Hut site, Coolroe, Co. Kerry
Co. Kerry |
Settlement Sites
On the lower northern slopes of Knockroe in County Kerry, a low mound of sod and tumbled stone sits quietly beside the Glasheencorgoad stream.
What makes it worth a second look is not its modest height, barely 0.7 metres above the surrounding ground, but what lies beneath: somewhere inside the collapsed remains of this subcircular drystone hut, an opening leads down into a souterrain. A souterrain is an underground stone-lined passage or chamber, typically associated with early medieval settlement in Ireland, and often used for storage or refuge. When the site was surveyed, flooding had made it impossible to enter, so whatever the passage contains below remains unseen.

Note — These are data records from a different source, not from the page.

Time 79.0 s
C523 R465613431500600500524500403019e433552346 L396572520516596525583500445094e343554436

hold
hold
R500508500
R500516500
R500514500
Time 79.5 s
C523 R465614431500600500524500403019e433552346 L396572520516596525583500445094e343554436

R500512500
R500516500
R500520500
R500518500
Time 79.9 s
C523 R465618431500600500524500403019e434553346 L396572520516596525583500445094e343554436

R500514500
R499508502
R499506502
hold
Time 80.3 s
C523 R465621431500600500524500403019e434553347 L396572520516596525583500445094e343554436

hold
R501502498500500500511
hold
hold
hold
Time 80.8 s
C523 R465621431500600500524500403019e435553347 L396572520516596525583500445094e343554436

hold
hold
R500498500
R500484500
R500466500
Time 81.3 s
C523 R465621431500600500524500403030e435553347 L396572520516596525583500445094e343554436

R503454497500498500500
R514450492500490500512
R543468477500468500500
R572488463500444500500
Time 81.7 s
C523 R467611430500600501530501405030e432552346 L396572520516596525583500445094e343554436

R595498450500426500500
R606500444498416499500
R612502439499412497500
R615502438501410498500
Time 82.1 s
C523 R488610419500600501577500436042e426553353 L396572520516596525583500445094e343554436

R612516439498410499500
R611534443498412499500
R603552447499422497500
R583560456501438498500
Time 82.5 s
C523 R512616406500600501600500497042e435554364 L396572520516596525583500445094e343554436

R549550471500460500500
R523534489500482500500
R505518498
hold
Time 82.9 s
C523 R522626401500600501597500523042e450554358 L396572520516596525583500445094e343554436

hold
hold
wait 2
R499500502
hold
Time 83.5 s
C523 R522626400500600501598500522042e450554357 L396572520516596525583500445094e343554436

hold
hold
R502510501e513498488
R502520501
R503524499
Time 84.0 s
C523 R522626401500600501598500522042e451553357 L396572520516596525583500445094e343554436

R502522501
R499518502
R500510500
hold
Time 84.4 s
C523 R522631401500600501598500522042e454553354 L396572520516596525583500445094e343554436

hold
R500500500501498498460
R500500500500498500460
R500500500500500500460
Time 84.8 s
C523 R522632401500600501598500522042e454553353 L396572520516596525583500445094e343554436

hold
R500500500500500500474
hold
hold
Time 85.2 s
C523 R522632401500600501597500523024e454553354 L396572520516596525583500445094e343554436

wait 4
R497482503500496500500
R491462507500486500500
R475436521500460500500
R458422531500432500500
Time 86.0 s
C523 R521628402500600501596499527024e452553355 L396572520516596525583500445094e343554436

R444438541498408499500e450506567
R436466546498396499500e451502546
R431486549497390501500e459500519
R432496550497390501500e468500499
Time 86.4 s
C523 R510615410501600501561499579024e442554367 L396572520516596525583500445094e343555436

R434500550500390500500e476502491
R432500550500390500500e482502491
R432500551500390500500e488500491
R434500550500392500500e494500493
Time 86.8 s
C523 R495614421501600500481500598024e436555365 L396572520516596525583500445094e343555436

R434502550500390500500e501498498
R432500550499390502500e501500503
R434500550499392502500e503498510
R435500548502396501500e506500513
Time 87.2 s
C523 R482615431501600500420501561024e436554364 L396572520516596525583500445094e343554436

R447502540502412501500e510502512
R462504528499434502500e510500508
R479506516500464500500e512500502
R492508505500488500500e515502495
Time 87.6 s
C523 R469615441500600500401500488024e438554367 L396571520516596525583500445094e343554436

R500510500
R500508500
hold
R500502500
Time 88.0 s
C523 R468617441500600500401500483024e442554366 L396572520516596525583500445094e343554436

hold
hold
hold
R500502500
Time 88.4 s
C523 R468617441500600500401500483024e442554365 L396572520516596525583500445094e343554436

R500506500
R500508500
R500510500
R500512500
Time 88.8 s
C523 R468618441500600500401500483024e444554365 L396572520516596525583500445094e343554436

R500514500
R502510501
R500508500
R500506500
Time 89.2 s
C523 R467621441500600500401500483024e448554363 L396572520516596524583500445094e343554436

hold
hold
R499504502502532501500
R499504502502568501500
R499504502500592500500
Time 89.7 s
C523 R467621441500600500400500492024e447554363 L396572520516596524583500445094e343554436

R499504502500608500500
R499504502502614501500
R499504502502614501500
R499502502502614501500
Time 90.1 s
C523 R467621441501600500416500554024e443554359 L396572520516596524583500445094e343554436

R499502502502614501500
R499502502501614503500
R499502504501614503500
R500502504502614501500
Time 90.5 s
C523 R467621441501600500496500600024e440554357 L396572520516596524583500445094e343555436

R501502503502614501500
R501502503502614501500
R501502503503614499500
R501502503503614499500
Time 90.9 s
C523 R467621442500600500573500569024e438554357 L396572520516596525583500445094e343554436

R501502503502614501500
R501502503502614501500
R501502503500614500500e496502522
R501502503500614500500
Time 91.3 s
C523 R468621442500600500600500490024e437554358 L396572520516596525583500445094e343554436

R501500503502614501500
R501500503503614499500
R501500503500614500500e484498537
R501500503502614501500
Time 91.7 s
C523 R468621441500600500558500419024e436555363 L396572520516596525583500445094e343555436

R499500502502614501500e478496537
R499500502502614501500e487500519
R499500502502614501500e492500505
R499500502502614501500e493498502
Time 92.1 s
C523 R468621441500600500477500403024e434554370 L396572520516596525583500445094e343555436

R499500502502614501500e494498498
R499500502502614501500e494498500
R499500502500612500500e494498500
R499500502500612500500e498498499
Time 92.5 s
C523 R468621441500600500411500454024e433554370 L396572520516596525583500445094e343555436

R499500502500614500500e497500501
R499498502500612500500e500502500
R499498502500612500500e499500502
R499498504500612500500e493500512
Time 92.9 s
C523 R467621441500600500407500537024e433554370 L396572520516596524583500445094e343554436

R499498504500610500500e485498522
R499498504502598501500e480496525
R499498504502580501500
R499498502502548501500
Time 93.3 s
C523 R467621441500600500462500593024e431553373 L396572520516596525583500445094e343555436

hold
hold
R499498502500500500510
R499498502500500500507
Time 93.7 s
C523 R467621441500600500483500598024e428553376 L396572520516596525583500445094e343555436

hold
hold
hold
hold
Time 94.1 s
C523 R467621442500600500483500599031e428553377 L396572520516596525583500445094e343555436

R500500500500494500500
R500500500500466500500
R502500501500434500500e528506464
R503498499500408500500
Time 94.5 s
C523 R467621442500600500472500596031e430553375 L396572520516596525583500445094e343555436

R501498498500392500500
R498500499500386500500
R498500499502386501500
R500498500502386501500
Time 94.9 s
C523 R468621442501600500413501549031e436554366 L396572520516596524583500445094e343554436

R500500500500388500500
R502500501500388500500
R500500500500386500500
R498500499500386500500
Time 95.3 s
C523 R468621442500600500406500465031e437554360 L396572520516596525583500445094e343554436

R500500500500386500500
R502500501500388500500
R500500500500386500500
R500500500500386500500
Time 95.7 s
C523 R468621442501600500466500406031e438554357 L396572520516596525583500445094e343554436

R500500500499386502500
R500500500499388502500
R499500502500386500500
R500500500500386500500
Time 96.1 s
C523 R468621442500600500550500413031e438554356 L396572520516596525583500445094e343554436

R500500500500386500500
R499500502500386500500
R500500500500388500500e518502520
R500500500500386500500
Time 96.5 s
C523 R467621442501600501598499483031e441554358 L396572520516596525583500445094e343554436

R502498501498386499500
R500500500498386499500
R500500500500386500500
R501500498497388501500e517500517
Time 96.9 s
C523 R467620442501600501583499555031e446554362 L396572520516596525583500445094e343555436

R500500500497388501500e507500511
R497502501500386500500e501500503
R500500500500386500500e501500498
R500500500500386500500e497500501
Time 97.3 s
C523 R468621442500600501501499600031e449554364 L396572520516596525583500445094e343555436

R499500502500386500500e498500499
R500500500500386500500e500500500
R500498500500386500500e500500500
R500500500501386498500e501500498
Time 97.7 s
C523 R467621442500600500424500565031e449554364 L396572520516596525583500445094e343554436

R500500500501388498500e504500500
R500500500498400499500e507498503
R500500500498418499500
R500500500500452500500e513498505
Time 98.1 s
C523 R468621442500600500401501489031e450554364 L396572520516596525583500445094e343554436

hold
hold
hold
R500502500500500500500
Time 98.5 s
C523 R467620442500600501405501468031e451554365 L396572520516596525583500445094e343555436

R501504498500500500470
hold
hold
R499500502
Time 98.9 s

The hut itself measures roughly 5.5 metres in diameter with walls about 2.4 metres thick, built in the drystone manner, meaning stone laid without mortar, relying on careful fitting and weight for stability. The entrance, if that is indeed what it is, lies in the disturbed southeastern sector, and a scatter of displaced roofing lintels on the ground surface suggests the structure was once properly roofed. The whole thing is now buried under accumulating sod, giving it the appearance of a grassy mound rather than anything obviously architectural. A possible identification connects it to a place name recorded by Ó Cíobháin in 1978 as Lios Cúláin, a lios being a term for an enclosed or fortified settlement, though the connection remains tentative.